Okay fine, I’m not melting, I just feel like it.
Anyway, if you want to know what’s happening around a neighborhood, it’s usually a good bet to talk to the garbage man (or woman); so today, science opens by investigating your brain’s trash truck. It will then find out why volcanoes in Japan in Chile have sunk, speculate on the cellular intelligence of plants, and approach the edge of the universe.

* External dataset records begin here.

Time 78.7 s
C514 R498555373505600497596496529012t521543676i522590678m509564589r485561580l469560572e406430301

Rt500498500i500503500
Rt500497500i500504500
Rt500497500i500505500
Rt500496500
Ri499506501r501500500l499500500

The brain’s waste removal system could hold a key to diseases like Alzheimer’s
The lymphatic system keeps the body clean, but doesn’t extend to the brain—a fact that has long left science a bit in the dark about how the illustrious organ handles its “garbage.” But last August, two-photon microscopy revealed the glymphatic system: a network of vessels parallel to the pathways that bring blood into the brain, through which cerebral spinal fluid (CSF) pumps through the brain to flush out cellular waste and excess proteins.
Now, researchers believe this system likely prevents the buildup of products like amyloid protein plaques that cause alzheimer's. In fact, the malfunctioning of this system could be a major factor in the development of alzheimer’s and other neurodegenerative diseases, which are associated with the accumulation of waste products in the brain. Researchers hope that developing ways to modulate this glymphatic system could be a tool for treatment.
2010 and 2011 mega-quakes made volcanoes drop as much as 6 inches, study shows
After the Tohoku and Maule quakes in Japan and Chile, scientists independently researching near each quake site found signs of sinking volcanoes. They’re not sure of the exact cause, but researchers suspect that the quaking caused magma and heat-weakened rocks to settle underneath.
In other toasty news, Alaska’s Pavlof Volcano (which spewed a plume of ash that astronauts photographed from the International Space Station in May), erupted early Tuesday, spitting ash 5 miles into the sky and disrupting flights.
Plants “do math” to make sure they stay fed all night
British researchers found that plants regulate their consumption of starch reserves throughout the night to make sure they last almost precisely until dawn. (Previously, scientists thought plants simply broke down starch at a fixed rate at night.) The Arabidopsis thaliana, the plant used in the experiment, was also able to “recalculate” its consumption on the fly when the night came unexpectedly early. This Scientific American post has a pretty interesting take on this.
Data says NASA’s Voyager 1 may soon be leaving our solar system
The Voyager 1 is now more than 11 billion miles from the sun, and it’s on track to become the first human-made object to reach interstellar space. The Voyager 1 has entered an area called the “magnetic highway,” where it’s been detecting the highest rate so far of charged particles from outside the heliosphere—a huge magnetic bubble around our sun. Researchers say the voyager could pop out of this bubble from months to years from now.